Open **http://127.0.0.1:8765** in your browser. You should see a search interface where you can browse conversations, filter by agent, and expand context around results.

### Step 5: Connect your agent via MCP (optional)

This is the key step — it gives your AI agent direct access to Claw Recall's memory tools. See the [MCP Tools](#mcp-tools) section below.

---

## How It Works

```

Session Files (.jsonl)  ──→  indexer  ──→  SQLite DB  ──→  CLI / REST API / MCP

Gmail / Drive / Slack   ──→  capture  ──↗                  (agents query here)

Manual notes            ──→  capture  ──↗

```

Claw Recall watches your agent session files, indexes every message into SQLite with FTS5 full-text search, and optionally generates embeddings for semantic search. Three access layers let agents query from anywhere:

| Transport | Use Case | Start Command |

|-----------|----------|---------------|

| **MCP stdio** | Agents on the same machine | `python3 -m claw_recall.api.mcp_stdio` |

| **MCP SSE** | Agents on remote machines | `python3 -m claw_recall.api.mcp_sse` |

| **REST API** | Scripts, web UI, HTTP clients | `python3 -m claw_recall.api.web` |

---

## MCP Tools

[MCP (Model Context Protocol)](https://modelcontextprotocol.io/) is the standard way AI agents discover and use tools. Claw Recall exposes 8 tools via MCP — once connected, your agent can search conversations, capture insights, and recover context automatically.

| Tool | What It Does |

|------|-------------|

| **`search_memory`** | Search ALL sources in one call — conversations, thoughts (Gmail/Drive/Slack), and files. Auto-detects keyword vs semantic. |

| **`browse_recent`** | Full transcript of the last N minutes. The go-to tool for context recovery after compaction. |

| **`capture_thought`** | Save an insight so any agent can find it later. |

| `search_thoughts` | Search captured thoughts only. |

| `browse_activity` | Session summaries across agents. |

| `poll_sources` | Trigger Gmail/Drive/Slack polling. |

| `memory_stats` | Database statistics. |

| `capture_source_status` | External source capture stats. |

### Connect a Local Agent (stdio)

Use this when your agent runs **on the same machine** as Claw Recall. The agent communicates directly through stdin/stdout — no network needed.

**Claude Code** — add to `~/.claude.json` (create the file if it doesn't exist):

```json

{

  "mcpServers": {

    "claw-recall": {

      "command": "python3",

      "args": ["-m", "claw_recall.api.mcp_stdio"],

      "env": { "PYTHONPATH": "/home/youruser/claw-recall" }

    }

  }

}

```

**Replace `/home/youruser/claw-recall`** with the actual path where you cloned the repo (run `pwd` inside the claw-recall directory to find it).

After saving the file, **restart Claude Code** for the tools to appear. You can verify by asking Claude Code: *"What MCP tools do you have access to?"* — it should list `search_memory`, `browse_recent`, etc.

**OpenClaw** — add to your agent config (typically `~/.openclaw/openclaw.json` or `~/.openclaw/agents//agent/config.json`):

```json

{

  "mcpServers": {

    "claw-recall": {

      "command": "python3",

      "args": ["-m", "claw_recall.api.mcp_stdio"],

      "env": { "PYTHONPATH": "/home/youruser/claw-recall" }

    }

  }

}

```

**Other MCP clients** — any client that supports the MCP stdio transport uses the same JSON structure. Check your client's documentation for where to put MCP server configs.
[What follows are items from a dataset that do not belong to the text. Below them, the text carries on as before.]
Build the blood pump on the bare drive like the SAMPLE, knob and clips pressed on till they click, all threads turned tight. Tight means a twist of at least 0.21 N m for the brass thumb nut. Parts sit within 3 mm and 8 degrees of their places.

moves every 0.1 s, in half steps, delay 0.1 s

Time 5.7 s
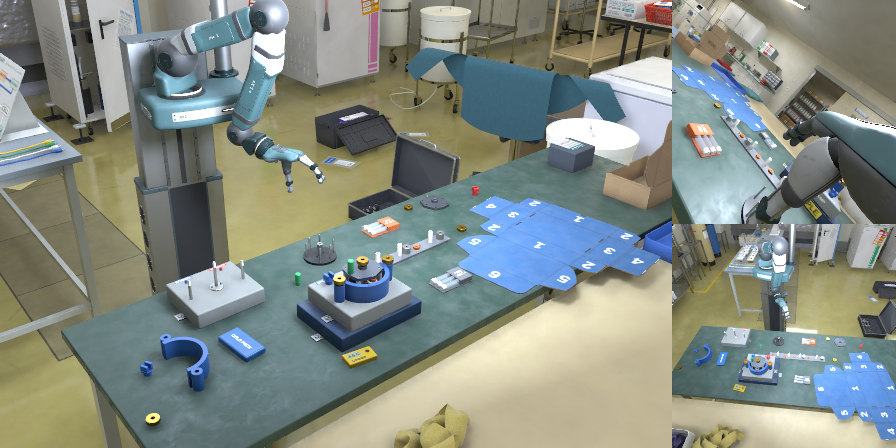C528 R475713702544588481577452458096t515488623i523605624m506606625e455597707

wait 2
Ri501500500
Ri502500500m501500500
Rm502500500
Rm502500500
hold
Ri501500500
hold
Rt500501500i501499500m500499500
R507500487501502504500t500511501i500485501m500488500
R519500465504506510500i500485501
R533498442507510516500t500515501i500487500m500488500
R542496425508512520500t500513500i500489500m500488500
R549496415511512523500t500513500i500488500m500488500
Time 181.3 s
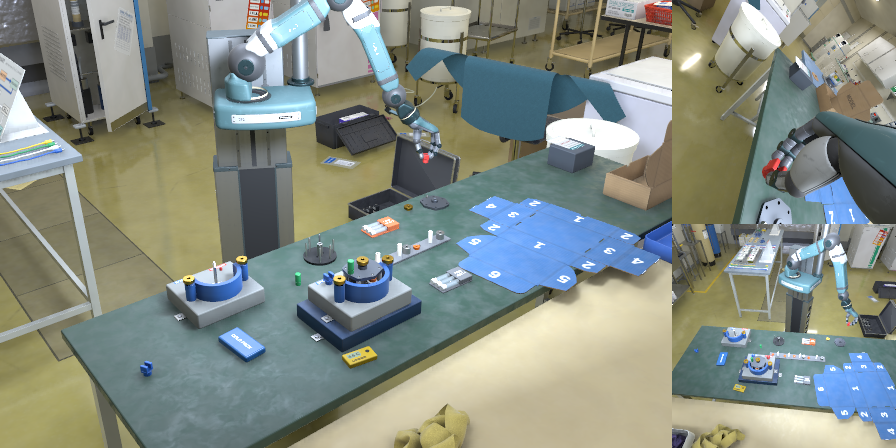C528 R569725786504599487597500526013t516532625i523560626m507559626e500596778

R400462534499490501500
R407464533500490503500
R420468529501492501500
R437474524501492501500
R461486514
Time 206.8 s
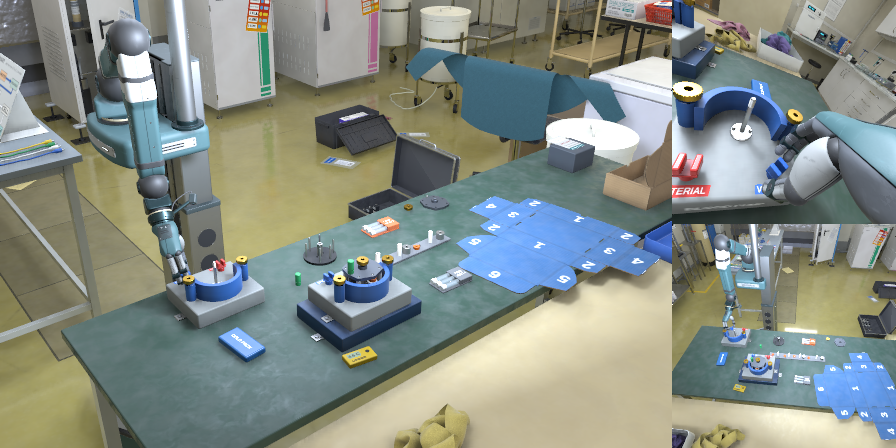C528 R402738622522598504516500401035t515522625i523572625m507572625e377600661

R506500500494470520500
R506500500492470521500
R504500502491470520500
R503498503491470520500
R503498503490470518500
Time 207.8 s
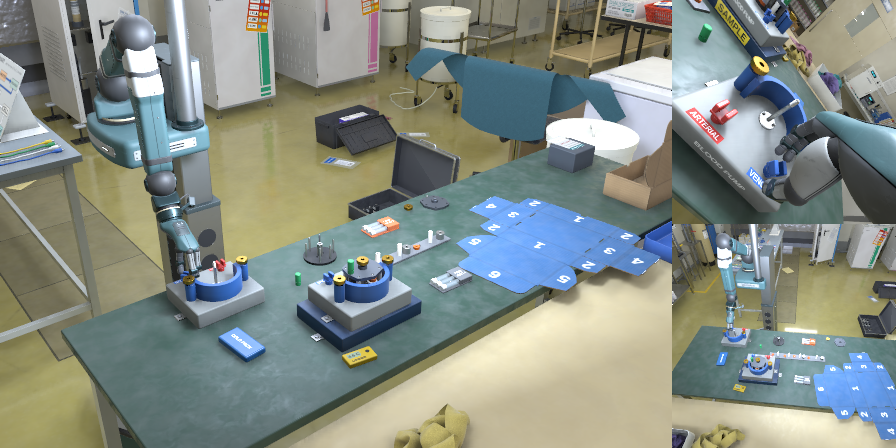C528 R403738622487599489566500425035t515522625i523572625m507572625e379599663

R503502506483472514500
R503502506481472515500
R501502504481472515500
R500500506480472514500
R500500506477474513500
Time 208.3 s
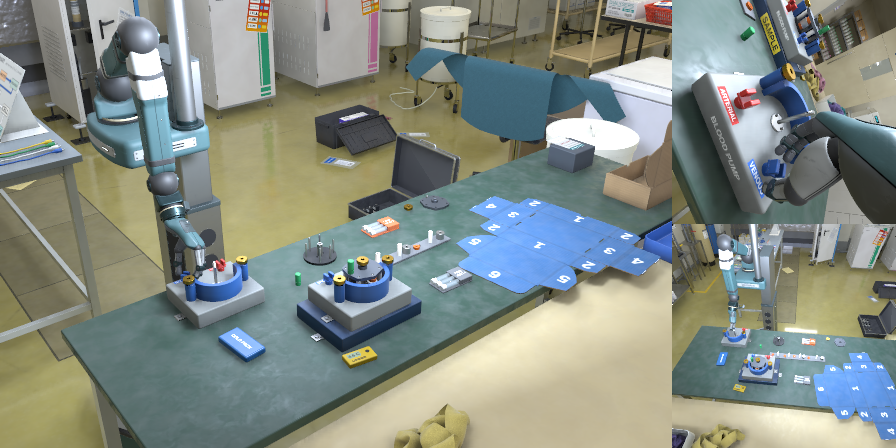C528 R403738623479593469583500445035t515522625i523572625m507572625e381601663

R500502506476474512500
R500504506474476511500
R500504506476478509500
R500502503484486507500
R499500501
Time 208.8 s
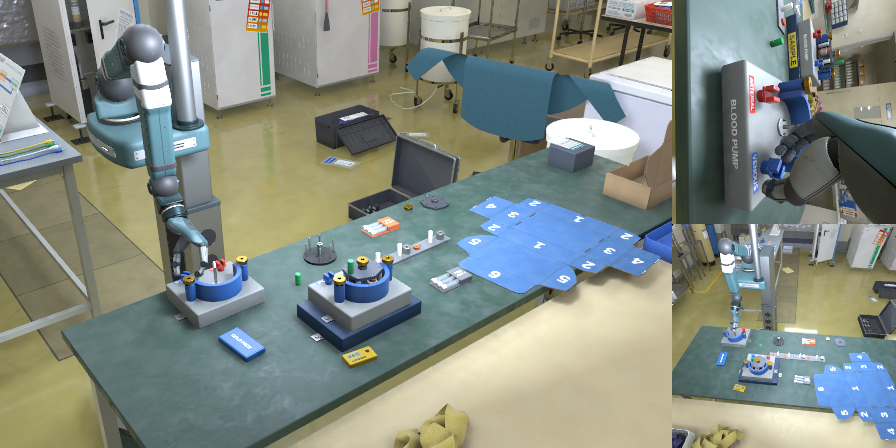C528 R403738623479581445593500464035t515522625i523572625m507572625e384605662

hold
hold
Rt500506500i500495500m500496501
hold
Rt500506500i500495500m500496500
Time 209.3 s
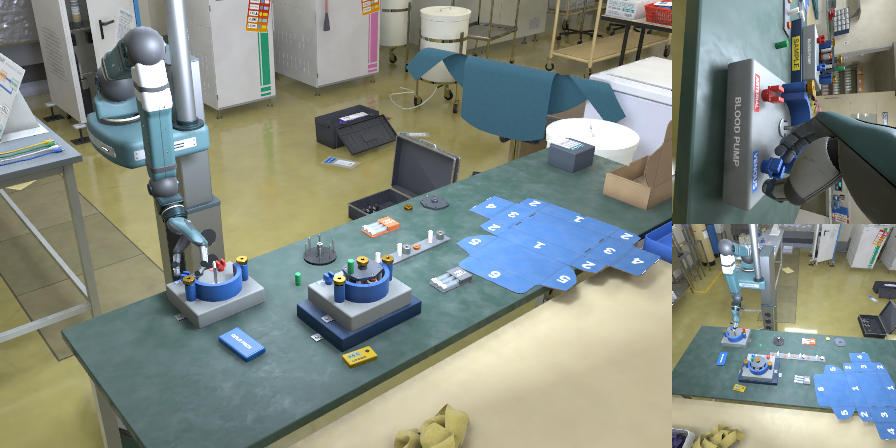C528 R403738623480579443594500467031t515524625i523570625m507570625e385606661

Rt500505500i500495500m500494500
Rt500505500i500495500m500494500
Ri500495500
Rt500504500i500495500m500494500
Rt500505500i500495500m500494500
### Connect a Remote Agent (Streamable HTTP)

Use this when your agent runs on a **different machine** from Claw Recall (e.g., Claw Recall is on a VPS, your agent is on your laptop).

**Step 1:** Start the MCP server on the Claw Recall machine:

```bash

python3 -m claw_recall.api.mcp_sse

```

**Step 2:** Connect your agent to it:

**Claude Code** — add to `~/.claude.json`:

```json

{

  "mcpServers": {

    "claw-recall": {

      "type": "http",

      "url": "http://your-server:8766/mcp"

    }

  }

}

```

**OpenClaw / mcporter / other MCP clients:**

```json

{

  "mcpServers": {

    "claw-recall": {

      "url": "http://your-server:8766/mcp"

    }

  }

}

```

**Replace `your-server`** with the IP address or hostname of the machine running Claw Recall. If both machines are on a VPN like Tailscale, use the Tailscale IP.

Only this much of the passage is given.